Rand left the bodies there and took Catherine with him on the next ferry back to Holyhead. There was no point in involving the Irish police in a complicated story they’d never understand. He would make his report to Hastings, for transmission to the Russians, and they could carry on as they pleased.
Seated across from Catherine on the ferry, Rand said, “You have to realize the backwards nature of the thing. Cornelius never meant to impersonate Taz at the beginning—I’m sure of that. He was forced into it, to cover up the real meaning of the first victim’s dying message.”
“Real meaning? But the man wrote TAZ in his own blood!”
“Not exactly. Alexander II was killed in the Russian embassy in Vienna, so we can safely assume his body was found by Russians. They reported, and I was told, that the dying man wrote Taz’s name in Russian! But consider the facts. The members of the Tsar network were recruited for their expertise in English, and the first victim actually had it as a native tongue thanks to a British mother. It was said he thought in English. So it’s more likely his dying message was written in English rather than Russian.”
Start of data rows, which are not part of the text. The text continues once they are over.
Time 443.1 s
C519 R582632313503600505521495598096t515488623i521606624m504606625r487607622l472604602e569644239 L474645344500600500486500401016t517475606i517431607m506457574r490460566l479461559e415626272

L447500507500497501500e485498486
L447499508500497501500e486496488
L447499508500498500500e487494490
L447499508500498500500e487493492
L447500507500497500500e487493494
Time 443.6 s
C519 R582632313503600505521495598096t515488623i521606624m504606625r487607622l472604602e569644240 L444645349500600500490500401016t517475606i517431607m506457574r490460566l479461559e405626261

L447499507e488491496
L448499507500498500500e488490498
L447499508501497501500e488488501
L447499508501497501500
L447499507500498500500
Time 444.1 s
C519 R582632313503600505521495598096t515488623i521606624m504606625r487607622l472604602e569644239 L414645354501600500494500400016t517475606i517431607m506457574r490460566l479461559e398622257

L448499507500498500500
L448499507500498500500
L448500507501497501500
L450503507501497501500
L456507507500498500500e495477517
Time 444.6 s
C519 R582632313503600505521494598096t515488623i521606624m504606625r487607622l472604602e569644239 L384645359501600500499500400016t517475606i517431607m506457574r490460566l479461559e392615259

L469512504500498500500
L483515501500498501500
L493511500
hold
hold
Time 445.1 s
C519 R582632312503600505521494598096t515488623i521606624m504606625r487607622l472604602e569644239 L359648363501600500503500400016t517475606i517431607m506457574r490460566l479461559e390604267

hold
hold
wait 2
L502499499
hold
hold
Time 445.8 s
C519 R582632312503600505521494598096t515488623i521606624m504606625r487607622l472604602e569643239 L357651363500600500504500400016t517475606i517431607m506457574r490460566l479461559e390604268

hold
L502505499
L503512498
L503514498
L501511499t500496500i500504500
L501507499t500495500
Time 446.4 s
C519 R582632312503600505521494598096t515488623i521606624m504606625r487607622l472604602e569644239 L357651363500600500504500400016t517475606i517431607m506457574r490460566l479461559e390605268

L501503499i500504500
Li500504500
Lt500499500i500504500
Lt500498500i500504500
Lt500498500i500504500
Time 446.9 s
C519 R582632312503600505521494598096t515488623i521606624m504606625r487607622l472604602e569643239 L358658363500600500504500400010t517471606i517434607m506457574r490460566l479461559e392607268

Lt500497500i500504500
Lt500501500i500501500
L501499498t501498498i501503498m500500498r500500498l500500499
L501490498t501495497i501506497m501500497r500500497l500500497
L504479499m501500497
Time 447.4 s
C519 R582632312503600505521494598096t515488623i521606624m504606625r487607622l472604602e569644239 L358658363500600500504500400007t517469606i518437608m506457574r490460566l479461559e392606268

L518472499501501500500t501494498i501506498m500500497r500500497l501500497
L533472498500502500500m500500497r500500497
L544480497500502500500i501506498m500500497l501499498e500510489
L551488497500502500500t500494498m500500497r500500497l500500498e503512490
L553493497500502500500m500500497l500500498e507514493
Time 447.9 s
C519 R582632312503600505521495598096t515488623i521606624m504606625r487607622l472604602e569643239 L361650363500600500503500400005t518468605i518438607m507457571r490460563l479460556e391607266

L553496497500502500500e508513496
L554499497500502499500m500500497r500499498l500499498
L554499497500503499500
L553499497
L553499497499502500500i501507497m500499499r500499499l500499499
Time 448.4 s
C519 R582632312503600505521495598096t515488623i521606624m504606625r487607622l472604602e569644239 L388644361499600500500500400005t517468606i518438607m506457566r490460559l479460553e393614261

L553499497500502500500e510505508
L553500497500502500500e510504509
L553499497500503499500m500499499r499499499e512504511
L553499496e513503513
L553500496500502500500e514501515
“Of course!” she agreed readily. “There is no Z in the Russian alphabet! TAZ would be written TA3 in Russian.”
“Exactly. The Russian symbol for Z looks exactly like the number 3. If the dying man wrote in English, which I’ve shown is likely, then he was writing TA3 and not the name of the dead Russian.”
“TA3.”
“A dying man’s quick abbreviation of Tsar Alexander III, the only name by which he’d ever known Cornelius.”
“But what about the letter and phone calls from Taz?”
“Cornelius realized the meaning of the dying message at once, naturally, but when the people in Moscow mistook it for a reference to the dead Taz he strengthened the theory by writing that letter. The phone calls, carefully placed to people not familiar with Taz’s voice, did the same. As long as they were thinking about Taz, they weren’t looking for another meaning to TA3.”
“He would have killed me too.”
“Yes, he would have. Both of us. Actually what puzzled me from the beginning was how Taz could know the cities these old agents were working in. And even more puzzling, how he could get close enough to cut their throats even after they’d been warned. Cornelius held an important Moscow post, with access to that information. And even men on their guard against Taz relaxed when they saw it was him—their old comrade from the Tsar Network. He even got to Nicholas, who was armed and expecting an attack.”
Catherine thought of something. “What did you do with my Beretta?”
“Left it in Nicholas’ hand. If the police think they killed each other, so much the better.”
“Why did Cornelius do it?”
“Moscow sent him to make contact with me, so he was high up in the chain of command. I suspect he was in line for an even bigger position, and he felt the need to remove any trace of a past indiscretion. I think Cornelius betrayed Paul to the West Germans fifteen years ago. Either that or some bungle of his caused Paul’s arrest. In any case, he had to silence the witnesses, the members of the old Tsar Network, before he’d be safe in his new position.”
“And you came into it only because of Taz? Because you wanted a chance to battle him again?”
“No,” Rand answered, remembering the old Russian’s face the last time they’d met. “I wanted a chance to prove him innocent of these murders.”
At Holyhead they shook hands rather formally before parting, and Catherine the Great said, “Perhaps we’ll meet again.”
Rand answered with a smile. “But if we do, we’ll probably be enemies.”